Slavery and Western Expansion OBJECTIVE: TO UNDERSTAND HOW WESTWARD EXPANSION LED TO A DEBATE ABOUT SLAVERY. The Impact of the War with Mexico
The war with Mexico led to the issue whether slavery should be allowed to spread westward.
The Wilmot Proviso proposed that slavery should be forbidden in any territory gained from Mexico.
Senator Lewis Cass proposed that citizens of each territory should be allowed to decide for themselves on slavery. This was called popular sovereignty.
Whig candidate Zachery Taylor avoided the issue of slavery and won a narrow victory over Democratic nominee Lewis Cass and Free Soil party Martin Van Buren. Congress Struggles for a Compromise
James Marshall discovered gold in Sacramento in January 1848. By the end of 1849, nearly 80,000 “Forty-Niners” had arrived in California. Californians decided to seek statehood because the gold rush led to chaos and violence. Henry Clay came up with a compromise that allowed California to become a free state but allowed slavery in the rest of the Mexican succession. It also outlawed the slave trade in the District of Columbia but not slavery itself. Congress passed the Compromise of 1850, which included part of Clay’s original compromise. The Fugitive Slave Act
Part of the compromise was the Fugitive Slave Act, which allowed any slaveholder to point out alleged runaways to have them taken into custody.
Federal officials had a financial incentive to rule in favor of slaveholders.
The Fugitive Slave Act required federal marshals to assist slavecatchers.
Northerners risked heavy fines and prison terms to assist runaway slaves. The Underground Railroad and Uncle Tom’s Cabin
The Underground Railroad was a well organized network of abolitionists who helped thousands of enslaved persons flee north.
Conductors such as Harriet Tubman, transported runaways in secret, gave them food and shelter and saw them to freedom.
Harriet Beecher Stowe wrote Uncle Tom’s Cabin in 1851.
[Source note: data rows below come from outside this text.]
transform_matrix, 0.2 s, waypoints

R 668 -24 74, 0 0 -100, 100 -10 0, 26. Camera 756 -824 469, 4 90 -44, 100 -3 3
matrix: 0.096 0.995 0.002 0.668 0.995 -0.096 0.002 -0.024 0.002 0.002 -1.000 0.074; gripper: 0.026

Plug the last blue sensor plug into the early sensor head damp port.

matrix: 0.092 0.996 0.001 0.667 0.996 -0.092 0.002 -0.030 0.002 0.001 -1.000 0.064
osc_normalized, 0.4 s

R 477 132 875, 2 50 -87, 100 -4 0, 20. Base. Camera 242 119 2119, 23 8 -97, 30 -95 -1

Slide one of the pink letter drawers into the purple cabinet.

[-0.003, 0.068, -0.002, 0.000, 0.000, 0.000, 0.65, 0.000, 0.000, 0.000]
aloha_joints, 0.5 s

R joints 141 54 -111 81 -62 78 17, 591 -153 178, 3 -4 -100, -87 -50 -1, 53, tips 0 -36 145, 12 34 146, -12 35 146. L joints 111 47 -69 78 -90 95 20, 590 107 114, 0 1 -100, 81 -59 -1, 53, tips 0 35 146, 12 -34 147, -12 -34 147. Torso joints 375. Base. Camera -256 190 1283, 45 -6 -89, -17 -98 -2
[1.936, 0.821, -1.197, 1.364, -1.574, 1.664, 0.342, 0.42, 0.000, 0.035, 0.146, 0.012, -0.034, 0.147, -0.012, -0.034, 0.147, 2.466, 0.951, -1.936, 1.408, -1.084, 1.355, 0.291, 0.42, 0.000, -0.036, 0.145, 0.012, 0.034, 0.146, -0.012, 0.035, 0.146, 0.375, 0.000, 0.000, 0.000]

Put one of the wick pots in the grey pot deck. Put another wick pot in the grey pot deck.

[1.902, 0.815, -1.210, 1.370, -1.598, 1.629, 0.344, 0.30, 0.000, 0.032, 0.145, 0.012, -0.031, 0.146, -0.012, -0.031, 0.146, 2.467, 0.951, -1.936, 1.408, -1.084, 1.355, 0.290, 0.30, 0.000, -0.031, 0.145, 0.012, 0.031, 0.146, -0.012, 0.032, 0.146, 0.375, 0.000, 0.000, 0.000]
The book depicted the horrors of slavery and sold over 300,000 copies.
This led to passionate antislavery sentiment in the North and is considered by many historians to be a cause of the Civil War. New Territorial Troubles
The transcontinental railroad (one that would cross the whole country) would reduce the journey to four days and promote further growth in the territories.
Mexico agreed to sell the Gadsden purchase which southerners wanted to use the land for part of the railroad.
Stephen Douglass pushed for the railroad to start at Chicago and go through the Nebraska Territory.
He proposed that the Nebraska Territory be split into two territories (Nebraska and Kansas), and that these territories exercise popular sovereignty on slavery. Bleeding Kansas
Thousands of Northerners migrated to Kansas territory to try and outlaw slavery.
This led to Missourians crossing the border to vote illegally.
This led to Kansas having two governments.
Tensions rose as Missourians crossed over and attacked the town of Lawrence, which was a stronghold of antislavery settlers.
This Photo by Unknown Author is licensed under CC BY Caning of Charles Sumner
Massachusetts senator Charles Sumner accused pro-slavery senators of forcing Kansas to become a slave state.
This led Representative Preston Brooks to beat the senator with a cane, leaving Sumner severely injured.